Angela was leaning against the bonnet when I got up there, inspecting the back of her arm.
‘Are you all right?’
‘I’ll live.’
‘I think he’s telling the truth about Sebastian.'
She scoffed.
‘Seriously,’ I said.
She reminded me that White had been wiped out by Lloyds. And she reminded me of that note. ‘He just wants revenge, Ian.’
‘Against a dead man?’
‘You invited him to tramp all over Sebastian’s reputation. What was he going to do, pass up the opportunity?’
While she rubbed her arm, I looked down the hill. White was still in the churchyard. What he’d said about Sebastian — and that photo in my pocket, and Nigel telling me Sebastian was involved with the Ottoman slip — well, I was starting to see a few things in a different light. But how to tell Angela?
I said, ‘Remember when Sebastian took me to lunch that time? It was just before you went into hospital. Did he mention anything about it to you and Allen later?’
No, she said. She asked me what I was driving at.
‘I’m not sure.' What I really wasn’t sure about was how to say it. Because during that lunch Sebastian had asked me some pretty strange questions. Hypotheticals, like, Say if this proposition was put to you, how would you react? At the time I’d thought he was testing me out for Allen, giving my integrity the once-over in the lead-up to my promotion.
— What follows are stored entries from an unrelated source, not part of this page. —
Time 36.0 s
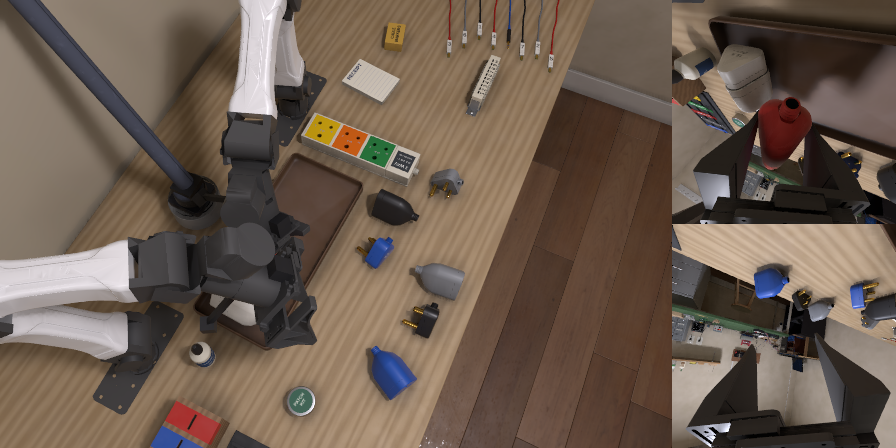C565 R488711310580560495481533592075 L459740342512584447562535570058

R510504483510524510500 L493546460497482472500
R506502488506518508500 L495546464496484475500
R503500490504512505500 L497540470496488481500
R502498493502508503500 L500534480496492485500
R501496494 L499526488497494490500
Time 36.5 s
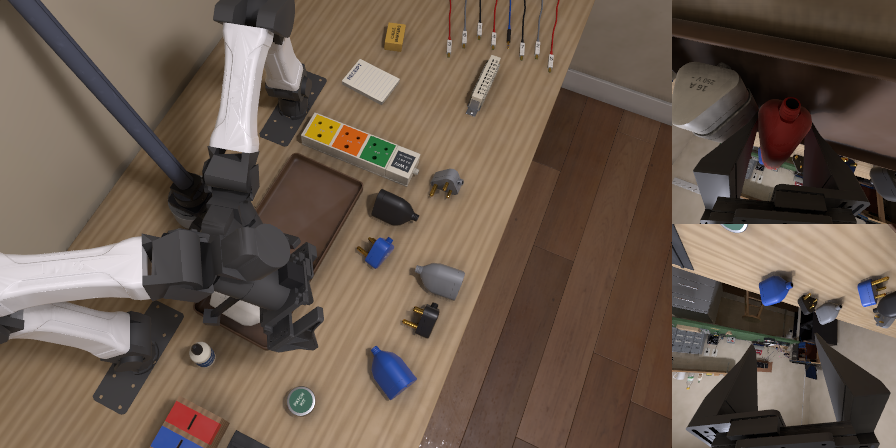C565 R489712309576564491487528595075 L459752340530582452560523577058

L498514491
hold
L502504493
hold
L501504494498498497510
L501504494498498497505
But now, having heard White — and having seen that photo — I just wasn’t sure any more. Couldn’t all those strange questions have been testing me out for something else?
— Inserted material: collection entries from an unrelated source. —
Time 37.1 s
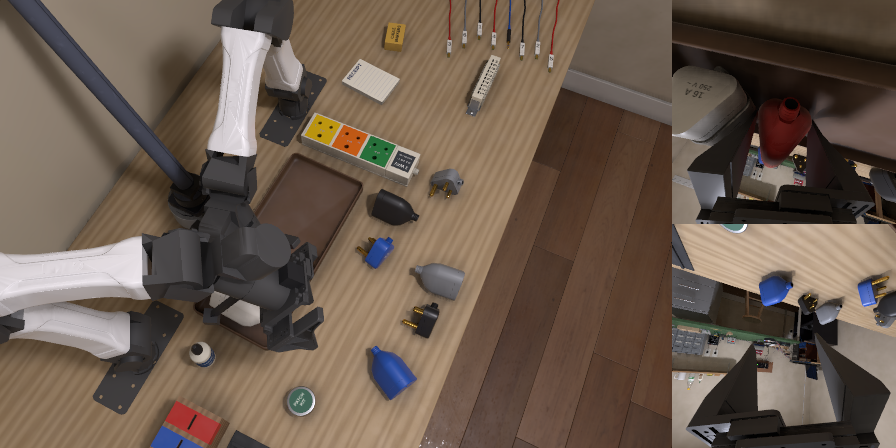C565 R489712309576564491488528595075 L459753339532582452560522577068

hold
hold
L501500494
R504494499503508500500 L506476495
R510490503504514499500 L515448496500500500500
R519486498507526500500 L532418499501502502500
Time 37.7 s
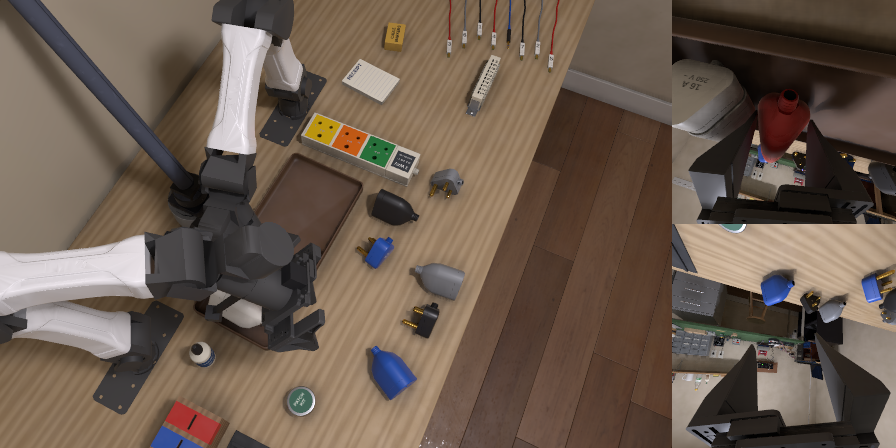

'Angela, if Sebastian did pull this scam with statues, what’s to say he hadn’t graduated to planes?’
‘Oh, come on. Some twisted old so-and-so spins you a line, and you’re just going to buy it, Ian? It’s preposterous. You’re acting like you never knew Sebastian.'
‘I’m not sure that I did.’
‘What?’
‘Nigel Chambers reckons WardSure was already in trouble business-wise before Sebastian died.’
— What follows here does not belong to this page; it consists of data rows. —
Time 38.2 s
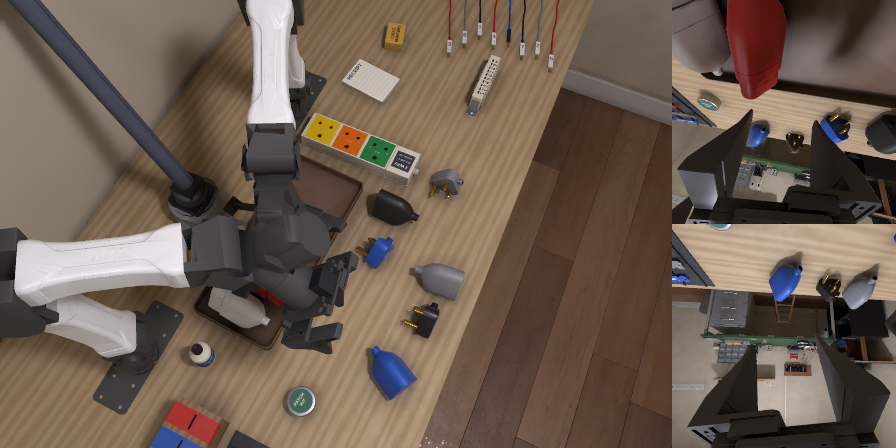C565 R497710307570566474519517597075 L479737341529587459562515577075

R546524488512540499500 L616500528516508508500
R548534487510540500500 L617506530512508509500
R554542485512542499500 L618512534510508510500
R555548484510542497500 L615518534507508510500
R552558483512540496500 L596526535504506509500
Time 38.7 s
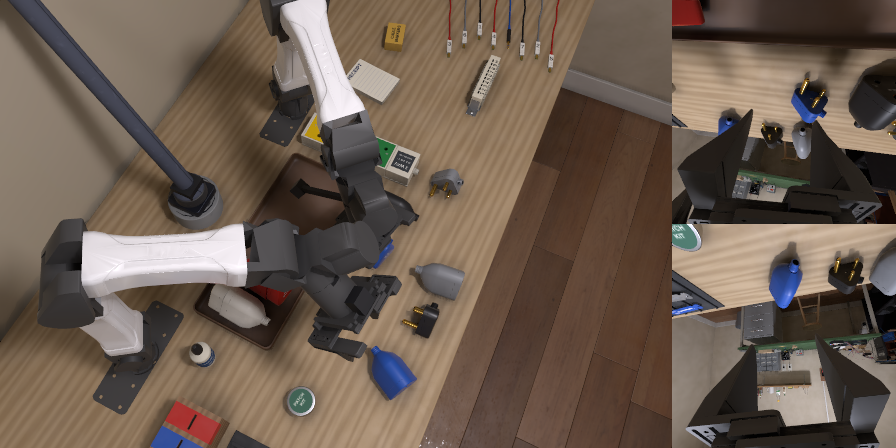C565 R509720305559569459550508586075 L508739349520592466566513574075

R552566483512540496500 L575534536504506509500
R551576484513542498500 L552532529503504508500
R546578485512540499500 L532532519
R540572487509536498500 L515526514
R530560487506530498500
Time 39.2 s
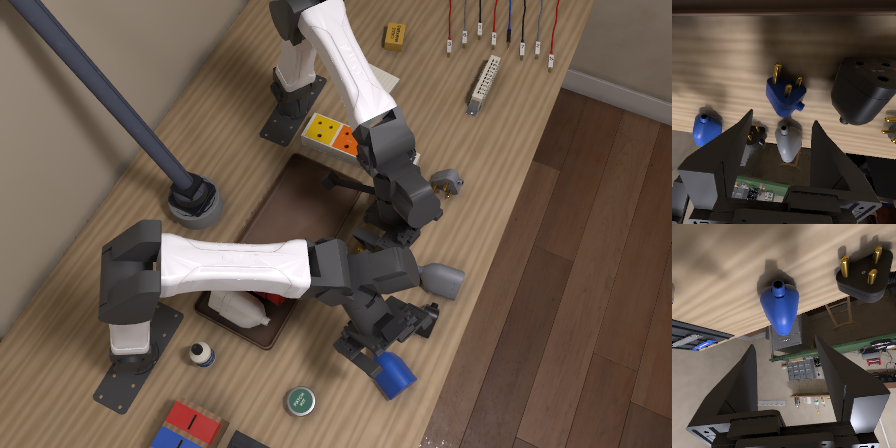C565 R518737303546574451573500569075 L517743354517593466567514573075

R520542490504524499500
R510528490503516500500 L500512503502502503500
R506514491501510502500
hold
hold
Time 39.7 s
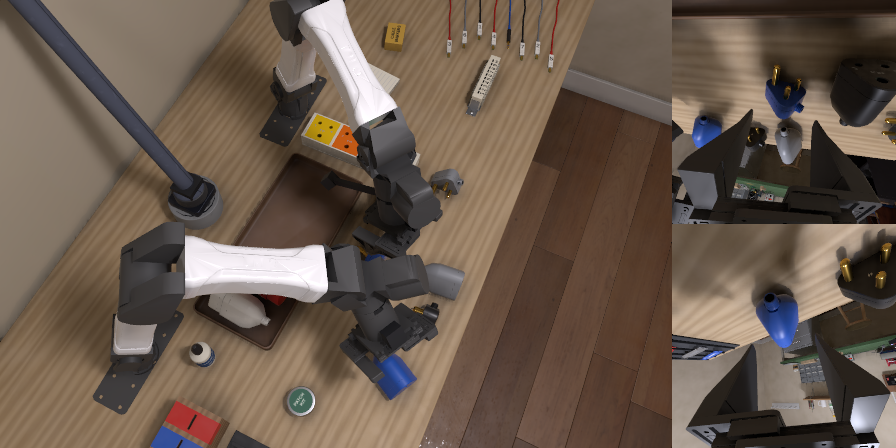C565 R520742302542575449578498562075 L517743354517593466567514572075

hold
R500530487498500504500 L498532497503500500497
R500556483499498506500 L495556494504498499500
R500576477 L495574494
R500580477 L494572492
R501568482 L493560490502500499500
'And this wouldn’t have anything to do with getting the police off your back, would it?’
‘No.’
‘If they thought Sebastian was in the habit of defrauding people, they’d have a list of murder suspects as long as your arm.’
‘We didn’t know Sebastian. Either of us,' I said, making a real effort to stay calm. ‘I thought I did, but I don’t think so now.’
‘I knew him.’
‘I don’t think so, Angela.’
She looked down to the churchyard. She remarked that she couldn't believe I'd take the word of 'that old sod.’
It was an instinctive thing, what I did then, just like when old man White chucked the flowers in her face. I took the photo out of my pocket and flicked it across the bonnet. It landed picture-side upward. She glanced at it, and before she’d properly seen what it was, she picked it up. And then she saw. Her mouth opened like she was struggling for air.
‘Angela,’ I said, going round the car. I reached for the photo, but she put out a hand, holding me off.
She studied the thing, the photo, a few seconds more, then she stepped away from the car. Sheep scattered up the hill.